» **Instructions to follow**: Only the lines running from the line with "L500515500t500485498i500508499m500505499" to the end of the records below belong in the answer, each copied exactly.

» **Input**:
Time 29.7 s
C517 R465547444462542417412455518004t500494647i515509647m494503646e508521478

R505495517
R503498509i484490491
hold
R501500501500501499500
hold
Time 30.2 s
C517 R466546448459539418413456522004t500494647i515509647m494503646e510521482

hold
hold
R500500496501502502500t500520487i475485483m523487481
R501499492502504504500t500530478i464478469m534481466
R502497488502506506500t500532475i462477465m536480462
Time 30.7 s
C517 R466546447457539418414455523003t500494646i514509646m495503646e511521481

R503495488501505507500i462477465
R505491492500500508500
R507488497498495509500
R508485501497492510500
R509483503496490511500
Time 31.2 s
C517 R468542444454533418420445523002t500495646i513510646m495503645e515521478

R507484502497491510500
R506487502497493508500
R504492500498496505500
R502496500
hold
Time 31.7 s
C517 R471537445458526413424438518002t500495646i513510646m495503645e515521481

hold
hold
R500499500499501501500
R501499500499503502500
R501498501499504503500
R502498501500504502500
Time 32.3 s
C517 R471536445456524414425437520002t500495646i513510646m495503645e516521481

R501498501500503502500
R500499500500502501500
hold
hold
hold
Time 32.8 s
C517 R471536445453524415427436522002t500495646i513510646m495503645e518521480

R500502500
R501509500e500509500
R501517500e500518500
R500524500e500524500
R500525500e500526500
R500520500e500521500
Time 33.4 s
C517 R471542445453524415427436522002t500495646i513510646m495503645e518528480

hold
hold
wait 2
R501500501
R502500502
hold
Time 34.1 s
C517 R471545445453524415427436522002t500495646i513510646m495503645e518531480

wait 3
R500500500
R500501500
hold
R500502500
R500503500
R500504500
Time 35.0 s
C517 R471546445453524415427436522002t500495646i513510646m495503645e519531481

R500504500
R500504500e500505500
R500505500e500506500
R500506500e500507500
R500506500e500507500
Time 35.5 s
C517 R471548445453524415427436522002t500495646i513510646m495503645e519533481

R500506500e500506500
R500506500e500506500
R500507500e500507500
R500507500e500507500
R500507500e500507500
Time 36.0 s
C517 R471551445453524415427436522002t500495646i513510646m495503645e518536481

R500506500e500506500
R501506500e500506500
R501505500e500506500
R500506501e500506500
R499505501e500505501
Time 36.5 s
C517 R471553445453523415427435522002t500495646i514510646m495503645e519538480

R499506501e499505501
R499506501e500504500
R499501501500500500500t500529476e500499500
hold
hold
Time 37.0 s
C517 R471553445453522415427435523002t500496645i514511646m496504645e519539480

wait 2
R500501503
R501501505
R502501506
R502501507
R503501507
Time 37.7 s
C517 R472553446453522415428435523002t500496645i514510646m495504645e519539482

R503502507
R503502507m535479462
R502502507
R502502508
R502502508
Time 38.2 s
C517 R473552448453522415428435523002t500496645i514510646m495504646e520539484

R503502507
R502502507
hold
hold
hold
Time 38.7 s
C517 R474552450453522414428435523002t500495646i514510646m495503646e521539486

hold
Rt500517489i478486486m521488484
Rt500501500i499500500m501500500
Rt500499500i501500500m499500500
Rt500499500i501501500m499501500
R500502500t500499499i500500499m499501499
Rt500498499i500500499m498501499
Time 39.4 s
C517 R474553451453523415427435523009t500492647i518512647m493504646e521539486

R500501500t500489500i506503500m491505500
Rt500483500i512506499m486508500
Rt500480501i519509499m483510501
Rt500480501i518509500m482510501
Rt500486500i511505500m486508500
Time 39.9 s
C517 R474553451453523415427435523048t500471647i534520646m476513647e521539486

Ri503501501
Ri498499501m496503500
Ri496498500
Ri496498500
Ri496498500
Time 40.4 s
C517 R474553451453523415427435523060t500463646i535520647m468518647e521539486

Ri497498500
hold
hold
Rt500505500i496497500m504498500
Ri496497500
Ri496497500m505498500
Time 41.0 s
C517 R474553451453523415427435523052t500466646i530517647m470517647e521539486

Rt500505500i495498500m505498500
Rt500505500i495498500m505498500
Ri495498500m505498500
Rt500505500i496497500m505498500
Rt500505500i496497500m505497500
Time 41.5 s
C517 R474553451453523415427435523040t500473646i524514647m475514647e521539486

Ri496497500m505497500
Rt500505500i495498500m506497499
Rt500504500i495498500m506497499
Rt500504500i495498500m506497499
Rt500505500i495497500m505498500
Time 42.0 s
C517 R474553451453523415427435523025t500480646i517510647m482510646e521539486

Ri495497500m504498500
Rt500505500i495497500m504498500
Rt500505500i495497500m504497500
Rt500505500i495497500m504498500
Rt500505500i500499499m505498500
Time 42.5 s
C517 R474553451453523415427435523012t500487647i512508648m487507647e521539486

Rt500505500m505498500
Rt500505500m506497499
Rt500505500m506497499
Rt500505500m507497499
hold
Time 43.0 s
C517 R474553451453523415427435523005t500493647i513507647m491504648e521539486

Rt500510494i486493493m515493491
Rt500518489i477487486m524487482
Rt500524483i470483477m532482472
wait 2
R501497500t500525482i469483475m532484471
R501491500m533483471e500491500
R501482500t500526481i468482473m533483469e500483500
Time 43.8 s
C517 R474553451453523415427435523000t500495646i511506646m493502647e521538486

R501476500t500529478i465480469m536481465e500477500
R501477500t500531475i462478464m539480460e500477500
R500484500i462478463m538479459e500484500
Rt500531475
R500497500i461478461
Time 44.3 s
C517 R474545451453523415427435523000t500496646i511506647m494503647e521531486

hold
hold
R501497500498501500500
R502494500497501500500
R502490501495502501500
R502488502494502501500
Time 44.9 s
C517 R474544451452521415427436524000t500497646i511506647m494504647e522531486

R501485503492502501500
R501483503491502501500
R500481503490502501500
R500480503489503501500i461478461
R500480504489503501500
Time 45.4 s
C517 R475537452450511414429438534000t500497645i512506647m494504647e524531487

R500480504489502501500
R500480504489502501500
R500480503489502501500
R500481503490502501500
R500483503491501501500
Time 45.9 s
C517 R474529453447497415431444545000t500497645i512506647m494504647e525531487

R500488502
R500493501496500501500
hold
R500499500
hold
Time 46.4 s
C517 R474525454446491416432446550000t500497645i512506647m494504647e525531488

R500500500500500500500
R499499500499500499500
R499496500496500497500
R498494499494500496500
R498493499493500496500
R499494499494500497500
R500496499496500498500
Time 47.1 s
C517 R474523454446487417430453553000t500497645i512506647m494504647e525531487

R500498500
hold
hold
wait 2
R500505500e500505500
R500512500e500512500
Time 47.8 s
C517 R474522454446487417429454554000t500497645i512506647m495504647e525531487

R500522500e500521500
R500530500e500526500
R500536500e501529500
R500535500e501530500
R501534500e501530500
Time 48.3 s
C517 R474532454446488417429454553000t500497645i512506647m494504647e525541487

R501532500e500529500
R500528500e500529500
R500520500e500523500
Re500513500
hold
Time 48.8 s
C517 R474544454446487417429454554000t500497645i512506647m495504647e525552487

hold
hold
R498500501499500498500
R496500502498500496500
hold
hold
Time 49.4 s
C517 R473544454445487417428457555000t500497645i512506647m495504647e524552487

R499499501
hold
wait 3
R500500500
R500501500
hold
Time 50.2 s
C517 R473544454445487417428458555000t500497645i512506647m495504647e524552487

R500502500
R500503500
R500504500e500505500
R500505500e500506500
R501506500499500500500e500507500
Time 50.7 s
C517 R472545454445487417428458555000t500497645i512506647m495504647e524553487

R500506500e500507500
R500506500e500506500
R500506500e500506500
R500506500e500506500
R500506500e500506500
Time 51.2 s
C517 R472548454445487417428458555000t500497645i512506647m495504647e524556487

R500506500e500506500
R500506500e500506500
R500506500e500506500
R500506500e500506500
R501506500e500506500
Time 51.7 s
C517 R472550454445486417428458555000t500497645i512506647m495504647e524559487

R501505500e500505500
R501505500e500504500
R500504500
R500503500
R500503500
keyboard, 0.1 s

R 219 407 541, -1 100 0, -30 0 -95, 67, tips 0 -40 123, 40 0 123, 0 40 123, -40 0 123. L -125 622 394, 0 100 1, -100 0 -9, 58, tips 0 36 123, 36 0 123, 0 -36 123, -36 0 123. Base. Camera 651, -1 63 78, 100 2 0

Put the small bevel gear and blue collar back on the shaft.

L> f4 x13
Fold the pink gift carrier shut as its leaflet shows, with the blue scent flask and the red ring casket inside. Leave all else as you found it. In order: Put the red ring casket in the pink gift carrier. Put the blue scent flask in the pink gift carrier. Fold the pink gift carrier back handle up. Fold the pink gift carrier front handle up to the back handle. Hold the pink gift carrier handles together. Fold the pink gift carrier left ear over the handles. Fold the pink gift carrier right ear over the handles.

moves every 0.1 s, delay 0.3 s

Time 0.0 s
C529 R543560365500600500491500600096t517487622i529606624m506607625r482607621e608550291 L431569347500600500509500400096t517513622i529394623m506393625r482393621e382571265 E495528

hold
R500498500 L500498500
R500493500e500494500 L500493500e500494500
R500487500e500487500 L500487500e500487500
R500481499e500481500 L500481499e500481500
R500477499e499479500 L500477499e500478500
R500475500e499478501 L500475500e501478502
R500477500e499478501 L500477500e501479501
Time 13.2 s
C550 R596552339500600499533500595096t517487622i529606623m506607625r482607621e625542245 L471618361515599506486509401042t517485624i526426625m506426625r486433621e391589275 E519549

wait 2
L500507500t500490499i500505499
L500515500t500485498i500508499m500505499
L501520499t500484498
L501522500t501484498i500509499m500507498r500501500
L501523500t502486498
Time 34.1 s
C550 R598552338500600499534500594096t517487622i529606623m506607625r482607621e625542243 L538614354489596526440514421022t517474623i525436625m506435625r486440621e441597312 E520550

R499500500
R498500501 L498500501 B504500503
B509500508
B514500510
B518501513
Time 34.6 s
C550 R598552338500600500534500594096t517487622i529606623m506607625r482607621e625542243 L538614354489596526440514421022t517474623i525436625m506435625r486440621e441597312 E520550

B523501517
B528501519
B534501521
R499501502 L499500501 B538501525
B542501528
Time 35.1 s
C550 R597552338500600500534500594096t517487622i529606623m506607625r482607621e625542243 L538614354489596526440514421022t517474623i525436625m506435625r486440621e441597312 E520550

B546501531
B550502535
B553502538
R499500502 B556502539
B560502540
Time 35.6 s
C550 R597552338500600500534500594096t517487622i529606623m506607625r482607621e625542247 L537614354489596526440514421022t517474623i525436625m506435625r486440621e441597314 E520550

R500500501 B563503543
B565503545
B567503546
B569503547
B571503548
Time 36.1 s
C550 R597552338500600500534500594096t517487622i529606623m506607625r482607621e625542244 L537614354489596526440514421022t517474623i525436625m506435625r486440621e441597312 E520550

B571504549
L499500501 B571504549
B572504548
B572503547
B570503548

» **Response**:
L500515500t500485498i500508499m500505499
L501520499t500484498
L501522500t501484498i500509499m500507498r500501500
L501523500t502486498
Time 34.1 s
C550 R598552338500600499534500594096t517487622i529606623m506607625r482607621e625542243 L538614354489596526440514421022t517474623i525436625m506435625r486440621e441597312 E520550

R499500500
R498500501 L498500501 B504500503
B509500508
B514500510
B518501513
Time 34.6 s
C550 R598552338500600500534500594096t517487622i529606623m506607625r482607621e625542243 L538614354489596526440514421022t517474623i525436625m506435625r486440621e441597312 E520550

B523501517
B528501519
B534501521
R499501502 L499500501 B538501525
B542501528
Time 35.1 s
C550 R597552338500600500534500594096t517487622i529606623m506607625r482607621e625542243 L538614354489596526440514421022t517474623i525436625m506435625r486440621e441597312 E520550

B546501531
B550502535
B553502538
R499500502 B556502539
B560502540
Time 35.6 s
C550 R597552338500600500534500594096t517487622i529606623m506607625r482607621e625542247 L537614354489596526440514421022t517474623i525436625m506435625r486440621e441597314 E520550

R500500501 B563503543
B565503545
B567503546
B569503547
B571503548
Time 36.1 s
C550 R597552338500600500534500594096t517487622i529606623m506607625r482607621e625542244 L537614354489596526440514421022t517474623i525436625m506435625r486440621e441597312 E520550

B571504549
L499500501 B571504549
B572504548
B572503547
B570503548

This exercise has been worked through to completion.